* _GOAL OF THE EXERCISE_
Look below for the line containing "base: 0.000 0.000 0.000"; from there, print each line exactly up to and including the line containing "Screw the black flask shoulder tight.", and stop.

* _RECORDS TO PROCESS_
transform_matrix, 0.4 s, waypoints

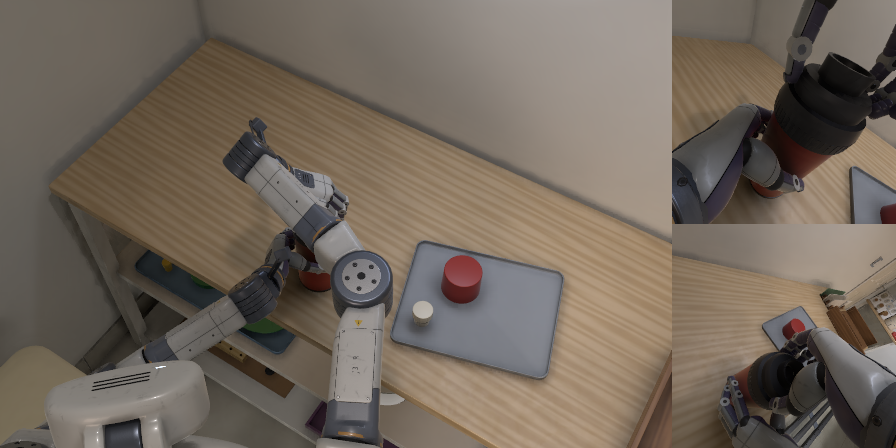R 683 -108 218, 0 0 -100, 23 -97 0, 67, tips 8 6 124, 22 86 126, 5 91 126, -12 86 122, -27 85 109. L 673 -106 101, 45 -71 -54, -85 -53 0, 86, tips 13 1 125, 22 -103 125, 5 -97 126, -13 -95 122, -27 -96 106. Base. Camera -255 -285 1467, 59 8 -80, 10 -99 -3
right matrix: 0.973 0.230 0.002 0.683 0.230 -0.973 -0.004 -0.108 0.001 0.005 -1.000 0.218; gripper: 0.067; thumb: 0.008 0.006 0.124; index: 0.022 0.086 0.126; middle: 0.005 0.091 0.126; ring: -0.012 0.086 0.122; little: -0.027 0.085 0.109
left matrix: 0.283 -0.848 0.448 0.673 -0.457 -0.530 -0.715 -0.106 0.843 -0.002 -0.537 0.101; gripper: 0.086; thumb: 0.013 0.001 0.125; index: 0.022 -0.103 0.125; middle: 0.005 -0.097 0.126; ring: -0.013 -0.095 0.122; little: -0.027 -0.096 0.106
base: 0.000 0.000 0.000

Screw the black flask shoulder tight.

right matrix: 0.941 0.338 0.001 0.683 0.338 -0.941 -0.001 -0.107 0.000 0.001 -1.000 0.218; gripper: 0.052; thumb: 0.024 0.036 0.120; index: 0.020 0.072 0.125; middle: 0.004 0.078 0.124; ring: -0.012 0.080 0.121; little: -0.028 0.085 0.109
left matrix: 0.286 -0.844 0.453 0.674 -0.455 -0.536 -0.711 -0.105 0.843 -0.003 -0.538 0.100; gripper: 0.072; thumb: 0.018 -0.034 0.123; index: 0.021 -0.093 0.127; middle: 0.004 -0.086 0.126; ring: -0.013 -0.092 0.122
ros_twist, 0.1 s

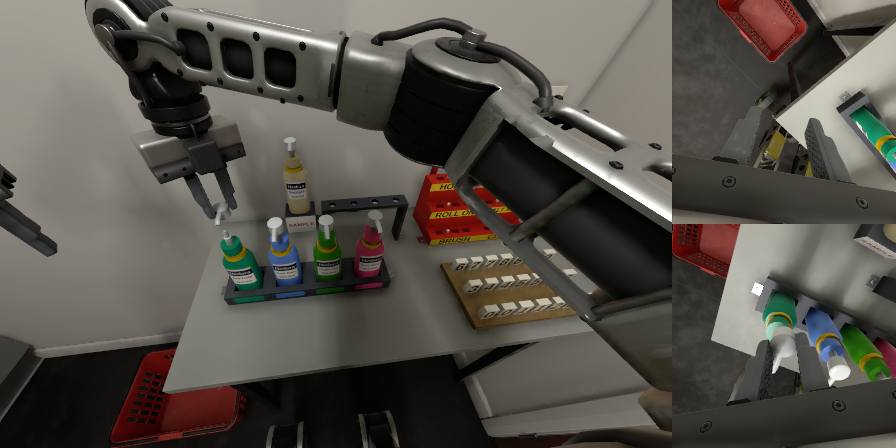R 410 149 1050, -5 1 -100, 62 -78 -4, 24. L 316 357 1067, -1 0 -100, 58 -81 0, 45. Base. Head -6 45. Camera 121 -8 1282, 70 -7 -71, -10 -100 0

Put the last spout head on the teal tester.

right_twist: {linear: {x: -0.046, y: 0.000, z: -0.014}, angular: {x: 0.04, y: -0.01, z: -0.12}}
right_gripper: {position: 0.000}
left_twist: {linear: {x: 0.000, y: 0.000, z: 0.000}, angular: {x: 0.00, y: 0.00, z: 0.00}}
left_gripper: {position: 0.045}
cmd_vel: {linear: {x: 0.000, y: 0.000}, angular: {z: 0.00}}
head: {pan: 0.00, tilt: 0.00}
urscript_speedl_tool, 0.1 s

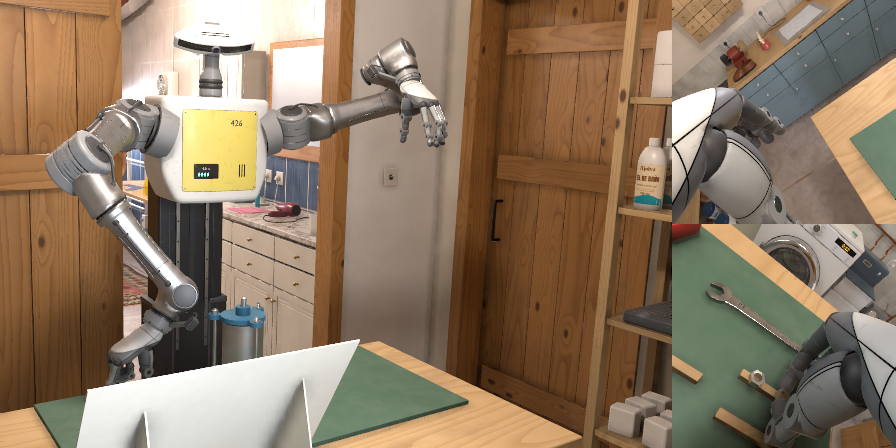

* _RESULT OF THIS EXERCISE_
base: 0.000 0.000 0.000

Screw the black flask shoulder tight.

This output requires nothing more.